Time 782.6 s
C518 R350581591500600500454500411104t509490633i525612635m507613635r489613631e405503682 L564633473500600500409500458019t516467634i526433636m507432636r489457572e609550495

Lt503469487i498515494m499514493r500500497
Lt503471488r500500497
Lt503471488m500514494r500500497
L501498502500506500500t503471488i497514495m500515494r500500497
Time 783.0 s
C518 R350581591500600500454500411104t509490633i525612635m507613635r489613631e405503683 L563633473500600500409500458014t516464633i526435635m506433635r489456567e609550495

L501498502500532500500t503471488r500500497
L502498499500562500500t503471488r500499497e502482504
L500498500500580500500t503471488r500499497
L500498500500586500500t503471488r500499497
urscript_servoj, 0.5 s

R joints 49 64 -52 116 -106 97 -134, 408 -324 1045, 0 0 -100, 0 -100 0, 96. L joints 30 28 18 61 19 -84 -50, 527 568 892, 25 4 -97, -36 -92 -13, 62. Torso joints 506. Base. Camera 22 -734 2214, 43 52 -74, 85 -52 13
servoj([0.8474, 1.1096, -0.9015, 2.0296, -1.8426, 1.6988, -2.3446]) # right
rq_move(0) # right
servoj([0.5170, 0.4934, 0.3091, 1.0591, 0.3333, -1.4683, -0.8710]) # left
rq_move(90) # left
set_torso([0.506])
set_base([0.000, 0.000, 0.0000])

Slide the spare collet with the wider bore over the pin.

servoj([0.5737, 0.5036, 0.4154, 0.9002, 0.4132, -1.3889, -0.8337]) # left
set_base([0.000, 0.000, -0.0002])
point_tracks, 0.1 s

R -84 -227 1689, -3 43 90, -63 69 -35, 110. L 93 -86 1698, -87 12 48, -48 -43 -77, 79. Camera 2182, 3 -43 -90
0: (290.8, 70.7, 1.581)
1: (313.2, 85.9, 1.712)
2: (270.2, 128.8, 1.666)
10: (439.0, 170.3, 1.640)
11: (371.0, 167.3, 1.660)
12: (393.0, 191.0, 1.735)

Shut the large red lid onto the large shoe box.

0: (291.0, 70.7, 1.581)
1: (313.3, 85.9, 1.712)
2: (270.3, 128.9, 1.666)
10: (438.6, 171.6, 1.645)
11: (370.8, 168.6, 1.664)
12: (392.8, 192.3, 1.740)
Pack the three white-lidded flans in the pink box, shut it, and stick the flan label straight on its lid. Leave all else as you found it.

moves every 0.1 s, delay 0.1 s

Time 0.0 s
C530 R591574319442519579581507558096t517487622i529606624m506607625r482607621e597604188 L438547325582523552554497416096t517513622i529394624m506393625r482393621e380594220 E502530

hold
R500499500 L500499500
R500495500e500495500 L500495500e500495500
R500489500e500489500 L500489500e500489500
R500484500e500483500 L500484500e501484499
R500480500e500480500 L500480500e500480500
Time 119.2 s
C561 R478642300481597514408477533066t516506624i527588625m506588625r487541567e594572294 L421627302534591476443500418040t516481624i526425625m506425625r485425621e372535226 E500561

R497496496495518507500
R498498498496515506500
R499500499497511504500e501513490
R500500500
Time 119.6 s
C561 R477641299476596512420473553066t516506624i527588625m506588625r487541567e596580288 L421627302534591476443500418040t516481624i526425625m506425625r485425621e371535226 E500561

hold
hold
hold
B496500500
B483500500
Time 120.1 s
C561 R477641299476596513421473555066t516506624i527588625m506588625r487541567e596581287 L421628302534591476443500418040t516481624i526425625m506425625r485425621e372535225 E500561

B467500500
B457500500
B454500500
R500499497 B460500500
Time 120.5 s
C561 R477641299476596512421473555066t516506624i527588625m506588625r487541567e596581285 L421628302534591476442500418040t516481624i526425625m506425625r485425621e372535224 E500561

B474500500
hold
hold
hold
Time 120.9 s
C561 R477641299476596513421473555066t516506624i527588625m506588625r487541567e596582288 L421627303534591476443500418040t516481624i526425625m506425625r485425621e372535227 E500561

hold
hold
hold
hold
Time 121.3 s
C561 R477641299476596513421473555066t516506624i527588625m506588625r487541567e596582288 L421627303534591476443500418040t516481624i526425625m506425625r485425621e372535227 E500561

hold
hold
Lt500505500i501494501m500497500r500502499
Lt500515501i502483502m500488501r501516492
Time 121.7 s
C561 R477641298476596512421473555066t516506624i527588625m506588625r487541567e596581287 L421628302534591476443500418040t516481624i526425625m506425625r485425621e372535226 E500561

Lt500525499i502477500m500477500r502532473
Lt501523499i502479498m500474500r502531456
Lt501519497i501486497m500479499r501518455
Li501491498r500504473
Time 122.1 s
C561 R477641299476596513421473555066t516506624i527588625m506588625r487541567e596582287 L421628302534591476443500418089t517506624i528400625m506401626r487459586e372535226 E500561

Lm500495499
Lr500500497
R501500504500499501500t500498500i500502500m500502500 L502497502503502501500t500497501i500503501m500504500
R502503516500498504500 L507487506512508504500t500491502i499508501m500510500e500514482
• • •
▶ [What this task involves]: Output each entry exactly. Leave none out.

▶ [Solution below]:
Time 782.6 s
C518 R350581591500600500454500411104t509490633i525612635m507613635r489613631e405503682 L564633473500600500409500458019t516467634i526433636m507432636r489457572e609550495

Lt503469487i498515494m499514493r500500497
Lt503471488r500500497
Lt503471488m500514494r500500497
L501498502500506500500t503471488i497514495m500515494r500500497
Time 783.0 s
C518 R350581591500600500454500411104t509490633i525612635m507613635r489613631e405503683 L563633473500600500409500458014t516464633i526435635m506433635r489456567e609550495

L501498502500532500500t503471488r500500497
L502498499500562500500t503471488r500499497e502482504
L500498500500580500500t503471488r500499497
L500498500500586500500t503471488r500499497
urscript_servoj, 0.5 s

R joints 49 64 -52 116 -106 97 -134, 408 -324 1045, 0 0 -100, 0 -100 0, 96. L joints 30 28 18 61 19 -84 -50, 527 568 892, 25 4 -97, -36 -92 -13, 62. Torso joints 506. Base. Camera 22 -734 2214, 43 52 -74, 85 -52 13
servoj([0.8474, 1.1096, -0.9015, 2.0296, -1.8426, 1.6988, -2.3446]) # right
rq_move(0) # right
servoj([0.5170, 0.4934, 0.3091, 1.0591, 0.3333, -1.4683, -0.8710]) # left
rq_move(90) # left
set_torso([0.506])
set_base([0.000, 0.000, 0.0000])

Slide the spare collet with the wider bore over the pin.

servoj([0.5737, 0.5036, 0.4154, 0.9002, 0.4132, -1.3889, -0.8337]) # left
set_base([0.000, 0.000, -0.0002])
point_tracks, 0.1 s

R -84 -227 1689, -3 43 90, -63 69 -35, 110. L 93 -86 1698, -87 12 48, -48 -43 -77, 79. Camera 2182, 3 -43 -90
0: (290.8, 70.7, 1.581)
1: (313.2, 85.9, 1.712)
2: (270.2, 128.8, 1.666)
10: (439.0, 170.3, 1.640)
11: (371.0, 167.3, 1.660)
12: (393.0, 191.0, 1.735)

Shut the large red lid onto the large shoe box.

0: (291.0, 70.7, 1.581)
1: (313.3, 85.9, 1.712)
2: (270.3, 128.9, 1.666)
10: (438.6, 171.6, 1.645)
11: (370.8, 168.6, 1.664)
12: (392.8, 192.3, 1.740)
Pack the three white-lidded flans in the pink box, shut it, and stick the flan label straight on its lid. Leave all else as you found it.

moves every 0.1 s, delay 0.1 s

Time 0.0 s
C530 R591574319442519579581507558096t517487622i529606624m506607625r482607621e597604188 L438547325582523552554497416096t517513622i529394624m506393625r482393621e380594220 E502530

hold
R500499500 L500499500
R500495500e500495500 L500495500e500495500
R500489500e500489500 L500489500e500489500
R500484500e500483500 L500484500e501484499
R500480500e500480500 L500480500e500480500
Time 119.2 s
C561 R478642300481597514408477533066t516506624i527588625m506588625r487541567e594572294 L421627302534591476443500418040t516481624i526425625m506425625r485425621e372535226 E500561

R497496496495518507500
R498498498496515506500
R499500499497511504500e501513490
R500500500
Time 119.6 s
C561 R477641299476596512420473553066t516506624i527588625m506588625r487541567e596580288 L421627302534591476443500418040t516481624i526425625m506425625r485425621e371535226 E500561

hold
hold
hold
B496500500
B483500500
Time 120.1 s
C561 R477641299476596513421473555066t516506624i527588625m506588625r487541567e596581287 L421628302534591476443500418040t516481624i526425625m506425625r485425621e372535225 E500561

B467500500
B457500500
B454500500
R500499497 B460500500
Time 120.5 s
C561 R477641299476596512421473555066t516506624i527588625m506588625r487541567e596581285 L421628302534591476442500418040t516481624i526425625m506425625r485425621e372535224 E500561

B474500500
hold
hold
hold
Time 120.9 s
C561 R477641299476596513421473555066t516506624i527588625m506588625r487541567e596582288 L421627303534591476443500418040t516481624i526425625m506425625r485425621e372535227 E500561

hold
hold
hold
hold
Time 121.3 s
C561 R477641299476596513421473555066t516506624i527588625m506588625r487541567e596582288 L421627303534591476443500418040t516481624i526425625m506425625r485425621e372535227 E500561

hold
hold
Lt500505500i501494501m500497500r500502499
Lt500515501i502483502m500488501r501516492
Time 121.7 s
C561 R477641298476596512421473555066t516506624i527588625m506588625r487541567e596581287 L421628302534591476443500418040t516481624i526425625m506425625r485425621e372535226 E500561

Lt500525499i502477500m500477500r502532473
Lt501523499i502479498m500474500r502531456
Lt501519497i501486497m500479499r501518455
Li501491498r500504473
Time 122.1 s
C561 R477641299476596513421473555066t516506624i527588625m506588625r487541567e596582287 L421628302534591476443500418089t517506624i528400625m506401626r487459586e372535226 E500561

Lm500495499
Lr500500497
R501500504500499501500t500498500i500502500m500502500 L502497502503502501500t500497501i500503501m500504500
R502503516500498504500 L507487506512508504500t500491502i499508501m500510500e500514482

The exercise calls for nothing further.